Shadowy Business!

shadowy business!I had an odd dream last night. Something like a very G rated, kid friendly version of Mission Impossible. The dream left me musing about cyber-espionage and China. So I sat down to write this post and my made-in-China netbook wouldn’t boot. How’s that for coincidence!?

There was news recently about Canada needing to replace a super secure federal network that was irreparably compromised by cyber-attacks out of China in 2010. A US intelligence committee head warned that we should not use the Chinese company Huawei for this work. Harper is not saying whether the national security exemption will exclude Huawei from this government work. Huawei currently provides high-speed networks for Bell Canada, Telus, SaskTel and Wind Mobile. The US committee head suggested that Huawei might embed back doors and bugs into networks and even consumer hardware.

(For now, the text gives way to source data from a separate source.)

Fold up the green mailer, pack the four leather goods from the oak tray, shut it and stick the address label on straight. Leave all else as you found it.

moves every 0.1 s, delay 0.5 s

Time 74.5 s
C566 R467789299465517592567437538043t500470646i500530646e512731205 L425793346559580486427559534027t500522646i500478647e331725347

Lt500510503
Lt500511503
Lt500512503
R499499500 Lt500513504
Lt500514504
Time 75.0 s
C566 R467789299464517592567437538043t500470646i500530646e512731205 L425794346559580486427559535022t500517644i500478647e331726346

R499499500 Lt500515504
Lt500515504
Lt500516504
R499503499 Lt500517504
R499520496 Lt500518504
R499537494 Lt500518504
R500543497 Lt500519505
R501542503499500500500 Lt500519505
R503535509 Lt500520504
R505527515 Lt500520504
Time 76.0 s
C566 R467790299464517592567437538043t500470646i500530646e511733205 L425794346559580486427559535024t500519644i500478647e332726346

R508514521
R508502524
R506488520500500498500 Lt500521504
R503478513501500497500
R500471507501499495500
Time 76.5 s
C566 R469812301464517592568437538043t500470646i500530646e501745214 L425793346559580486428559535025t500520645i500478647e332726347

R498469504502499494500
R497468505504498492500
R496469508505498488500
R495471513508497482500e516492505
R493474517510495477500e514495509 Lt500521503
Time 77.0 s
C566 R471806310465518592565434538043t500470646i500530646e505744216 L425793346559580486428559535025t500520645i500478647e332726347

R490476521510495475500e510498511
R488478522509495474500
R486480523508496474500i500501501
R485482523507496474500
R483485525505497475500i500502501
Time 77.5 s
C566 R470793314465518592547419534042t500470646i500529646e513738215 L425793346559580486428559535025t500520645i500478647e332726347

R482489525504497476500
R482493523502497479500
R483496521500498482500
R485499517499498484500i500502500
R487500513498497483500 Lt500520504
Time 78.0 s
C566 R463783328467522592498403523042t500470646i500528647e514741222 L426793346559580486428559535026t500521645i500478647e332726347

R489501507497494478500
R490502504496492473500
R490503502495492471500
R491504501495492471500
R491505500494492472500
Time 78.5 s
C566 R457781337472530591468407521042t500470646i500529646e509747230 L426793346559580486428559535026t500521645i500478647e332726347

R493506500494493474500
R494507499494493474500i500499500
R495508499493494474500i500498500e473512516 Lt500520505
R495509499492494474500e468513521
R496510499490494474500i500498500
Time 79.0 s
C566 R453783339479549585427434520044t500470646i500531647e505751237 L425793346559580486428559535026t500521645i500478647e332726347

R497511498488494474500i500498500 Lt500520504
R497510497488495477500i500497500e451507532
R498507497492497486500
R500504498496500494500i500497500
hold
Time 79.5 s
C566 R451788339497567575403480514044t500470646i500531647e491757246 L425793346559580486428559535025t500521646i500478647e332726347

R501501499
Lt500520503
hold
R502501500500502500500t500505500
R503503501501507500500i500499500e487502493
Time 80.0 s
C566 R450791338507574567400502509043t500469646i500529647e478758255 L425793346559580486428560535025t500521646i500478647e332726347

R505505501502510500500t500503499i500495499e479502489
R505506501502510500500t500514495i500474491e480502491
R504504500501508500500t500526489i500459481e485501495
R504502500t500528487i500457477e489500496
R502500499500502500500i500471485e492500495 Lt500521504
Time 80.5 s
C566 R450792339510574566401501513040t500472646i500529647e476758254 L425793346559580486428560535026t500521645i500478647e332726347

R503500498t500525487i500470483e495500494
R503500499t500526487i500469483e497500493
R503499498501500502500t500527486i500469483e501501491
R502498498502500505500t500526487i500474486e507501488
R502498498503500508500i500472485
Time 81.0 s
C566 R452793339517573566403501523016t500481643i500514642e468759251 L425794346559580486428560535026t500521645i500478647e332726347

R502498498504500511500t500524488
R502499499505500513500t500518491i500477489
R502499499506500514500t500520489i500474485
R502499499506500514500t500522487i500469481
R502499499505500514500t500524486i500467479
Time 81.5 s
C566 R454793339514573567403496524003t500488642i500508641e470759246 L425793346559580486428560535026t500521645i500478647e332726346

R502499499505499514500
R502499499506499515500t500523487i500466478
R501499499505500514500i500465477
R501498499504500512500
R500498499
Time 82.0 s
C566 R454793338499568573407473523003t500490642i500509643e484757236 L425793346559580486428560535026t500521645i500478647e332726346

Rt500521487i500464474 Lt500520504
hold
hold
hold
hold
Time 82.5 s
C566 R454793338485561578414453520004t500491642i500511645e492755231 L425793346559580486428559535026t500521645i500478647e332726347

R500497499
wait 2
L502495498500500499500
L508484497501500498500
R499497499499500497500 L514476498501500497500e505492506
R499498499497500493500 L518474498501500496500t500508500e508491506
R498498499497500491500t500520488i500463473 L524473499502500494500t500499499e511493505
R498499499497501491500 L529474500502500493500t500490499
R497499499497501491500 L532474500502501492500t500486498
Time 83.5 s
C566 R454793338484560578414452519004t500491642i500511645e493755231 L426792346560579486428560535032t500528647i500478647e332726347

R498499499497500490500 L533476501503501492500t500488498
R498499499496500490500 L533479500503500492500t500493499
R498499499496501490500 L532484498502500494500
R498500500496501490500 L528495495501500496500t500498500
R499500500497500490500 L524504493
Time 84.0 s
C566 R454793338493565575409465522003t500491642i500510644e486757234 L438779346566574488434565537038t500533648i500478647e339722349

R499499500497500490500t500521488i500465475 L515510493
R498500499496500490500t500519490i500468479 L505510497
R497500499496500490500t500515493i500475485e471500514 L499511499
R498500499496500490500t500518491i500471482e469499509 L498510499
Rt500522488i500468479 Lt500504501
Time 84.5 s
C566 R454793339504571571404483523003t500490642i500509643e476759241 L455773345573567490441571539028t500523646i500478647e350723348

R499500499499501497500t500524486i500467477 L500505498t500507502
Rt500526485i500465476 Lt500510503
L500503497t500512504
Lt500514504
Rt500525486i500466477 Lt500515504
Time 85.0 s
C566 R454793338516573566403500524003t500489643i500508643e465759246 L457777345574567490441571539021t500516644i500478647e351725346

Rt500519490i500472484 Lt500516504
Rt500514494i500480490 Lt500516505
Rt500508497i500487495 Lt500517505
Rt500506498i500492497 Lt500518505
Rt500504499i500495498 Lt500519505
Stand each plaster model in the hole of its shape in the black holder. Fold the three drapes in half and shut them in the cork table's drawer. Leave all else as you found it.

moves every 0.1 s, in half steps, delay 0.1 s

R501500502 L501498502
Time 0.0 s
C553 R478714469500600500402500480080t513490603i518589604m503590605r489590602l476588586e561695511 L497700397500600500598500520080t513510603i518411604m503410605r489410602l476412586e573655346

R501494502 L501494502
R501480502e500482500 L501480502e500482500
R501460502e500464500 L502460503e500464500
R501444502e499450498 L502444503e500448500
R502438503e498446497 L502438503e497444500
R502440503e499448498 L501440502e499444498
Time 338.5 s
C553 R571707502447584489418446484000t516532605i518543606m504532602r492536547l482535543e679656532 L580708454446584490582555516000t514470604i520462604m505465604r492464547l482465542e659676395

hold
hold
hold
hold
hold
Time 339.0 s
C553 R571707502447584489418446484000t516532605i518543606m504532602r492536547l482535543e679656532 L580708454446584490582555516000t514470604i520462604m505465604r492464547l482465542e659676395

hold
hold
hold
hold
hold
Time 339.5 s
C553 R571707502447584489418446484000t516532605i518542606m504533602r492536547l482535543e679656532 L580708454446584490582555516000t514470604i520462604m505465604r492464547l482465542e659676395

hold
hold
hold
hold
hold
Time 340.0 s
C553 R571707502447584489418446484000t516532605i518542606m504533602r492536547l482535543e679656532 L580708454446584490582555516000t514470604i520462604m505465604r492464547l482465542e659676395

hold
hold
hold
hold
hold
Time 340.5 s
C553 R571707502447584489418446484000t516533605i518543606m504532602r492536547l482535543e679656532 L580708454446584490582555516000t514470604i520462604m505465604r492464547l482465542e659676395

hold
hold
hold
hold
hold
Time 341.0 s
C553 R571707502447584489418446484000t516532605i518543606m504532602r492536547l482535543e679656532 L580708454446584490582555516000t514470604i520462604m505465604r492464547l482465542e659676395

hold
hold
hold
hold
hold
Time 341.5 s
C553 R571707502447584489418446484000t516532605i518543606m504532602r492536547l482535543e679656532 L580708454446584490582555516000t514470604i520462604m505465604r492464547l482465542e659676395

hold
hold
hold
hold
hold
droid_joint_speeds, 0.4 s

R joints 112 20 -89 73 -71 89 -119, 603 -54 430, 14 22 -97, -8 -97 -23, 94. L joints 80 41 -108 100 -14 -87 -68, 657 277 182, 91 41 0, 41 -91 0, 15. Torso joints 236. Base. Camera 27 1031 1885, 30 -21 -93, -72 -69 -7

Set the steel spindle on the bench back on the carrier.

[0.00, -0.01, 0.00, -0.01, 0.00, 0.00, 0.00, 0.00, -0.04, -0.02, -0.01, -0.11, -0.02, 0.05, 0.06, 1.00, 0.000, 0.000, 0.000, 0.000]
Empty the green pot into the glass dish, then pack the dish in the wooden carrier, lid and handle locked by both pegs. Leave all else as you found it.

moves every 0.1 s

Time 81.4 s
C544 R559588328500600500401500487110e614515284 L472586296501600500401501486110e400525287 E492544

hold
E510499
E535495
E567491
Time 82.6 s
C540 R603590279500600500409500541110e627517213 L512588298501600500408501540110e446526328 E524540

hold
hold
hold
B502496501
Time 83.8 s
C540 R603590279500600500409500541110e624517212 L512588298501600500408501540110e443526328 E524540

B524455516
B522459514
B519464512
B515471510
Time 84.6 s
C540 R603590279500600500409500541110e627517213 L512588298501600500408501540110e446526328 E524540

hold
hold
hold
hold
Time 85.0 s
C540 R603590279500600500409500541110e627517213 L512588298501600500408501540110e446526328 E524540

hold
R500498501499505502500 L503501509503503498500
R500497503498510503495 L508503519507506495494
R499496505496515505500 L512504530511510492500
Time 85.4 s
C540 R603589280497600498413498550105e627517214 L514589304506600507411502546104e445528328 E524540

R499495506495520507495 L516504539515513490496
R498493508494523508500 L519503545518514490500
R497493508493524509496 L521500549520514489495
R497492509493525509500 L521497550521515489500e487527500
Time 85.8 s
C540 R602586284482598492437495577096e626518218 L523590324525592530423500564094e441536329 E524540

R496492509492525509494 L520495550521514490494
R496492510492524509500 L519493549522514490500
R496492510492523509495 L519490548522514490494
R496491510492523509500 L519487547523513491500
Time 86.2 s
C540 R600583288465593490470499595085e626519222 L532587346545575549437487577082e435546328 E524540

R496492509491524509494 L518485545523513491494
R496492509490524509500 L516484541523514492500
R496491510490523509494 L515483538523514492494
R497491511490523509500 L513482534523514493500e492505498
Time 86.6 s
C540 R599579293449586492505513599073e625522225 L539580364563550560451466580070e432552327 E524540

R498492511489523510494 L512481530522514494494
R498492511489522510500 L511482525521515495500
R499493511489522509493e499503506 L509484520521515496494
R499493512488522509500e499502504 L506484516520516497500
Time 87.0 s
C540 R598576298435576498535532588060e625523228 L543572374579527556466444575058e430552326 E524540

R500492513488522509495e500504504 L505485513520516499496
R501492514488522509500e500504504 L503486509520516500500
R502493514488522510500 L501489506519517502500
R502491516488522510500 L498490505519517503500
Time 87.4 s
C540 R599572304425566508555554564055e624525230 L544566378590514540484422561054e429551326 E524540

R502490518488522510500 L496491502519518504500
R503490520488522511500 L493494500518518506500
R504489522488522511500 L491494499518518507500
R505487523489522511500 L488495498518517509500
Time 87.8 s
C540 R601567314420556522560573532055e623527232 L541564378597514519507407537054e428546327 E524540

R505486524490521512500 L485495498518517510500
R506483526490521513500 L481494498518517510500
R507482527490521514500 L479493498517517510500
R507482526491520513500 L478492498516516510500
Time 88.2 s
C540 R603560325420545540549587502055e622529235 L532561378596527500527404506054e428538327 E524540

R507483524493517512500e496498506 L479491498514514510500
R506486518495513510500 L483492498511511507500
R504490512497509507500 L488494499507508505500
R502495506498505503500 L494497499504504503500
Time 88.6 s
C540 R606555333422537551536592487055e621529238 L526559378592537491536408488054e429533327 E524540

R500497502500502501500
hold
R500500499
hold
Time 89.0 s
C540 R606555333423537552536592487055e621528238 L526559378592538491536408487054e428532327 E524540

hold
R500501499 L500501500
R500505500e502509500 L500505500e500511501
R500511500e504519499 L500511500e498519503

What if, eh? I have a Huawei tablet with front and rear cameras. Does it watch me while I use it? How about our modems and routers? People probably don’t often think of modems and routers as computers, but they are. They have an operating system and data storage capacity and obvious networking capability. If some kind of malware was built in at the factory, as has happened with PCs, attempts to make good use of a router’s security features could be for naught! Could surveillance on the scale of consumer electronics be done?

There would be a massive amount of data to mine for the relatively few crumbs of industrially or politically useful stuff that might be found. It would take something on the scale of the NSA’s new surveillance centre to handle all the data. I suppose if the NSA can build such a thing, so could China.

All that data going to Beijing would be sure to raise some eyebrows though. How would you hide it? Maybe buy the US’s second largest theatre chain. Might that holding’s online traffic be big enough to obscure traffic from a very large and secret botnet?

Maybe add some energy company purchases, such as the CNOOC/Nexen deal. Surely that would give China plenty of capacity to handle network traffic within North America and plenty of reason for traffic back to Beijing. They’d also be that much more embedded in Canada’s energy infrastructure, an infrastructure already threatened and perhaps compromised by cyber-attacks.

Meanwhile our federal government is cozying up to China with a trade deal that some describe as a sell-out. CSIS has warned that China holds influence over Canadian politicians of all levels. If this deal is as bad as some suggest, one can’t help wondering whether that influence might include our PM.

If the digital systems our society runs on were compromised at the level of their BIOSes, how would we know? After all, Nortel was compromised for years and apparently no one knew till after the company fell apart. If a tech company like Nortel didn’t know, how are most PC and cell phone users to know? If it was happening and we did find out, what would we do? Faced with such questions, what is the line between caution and tin-hat paranoia?

I have few answers to these questions, but it’s certain that trying to get a handle on it could be an interesting game of cat and mouse!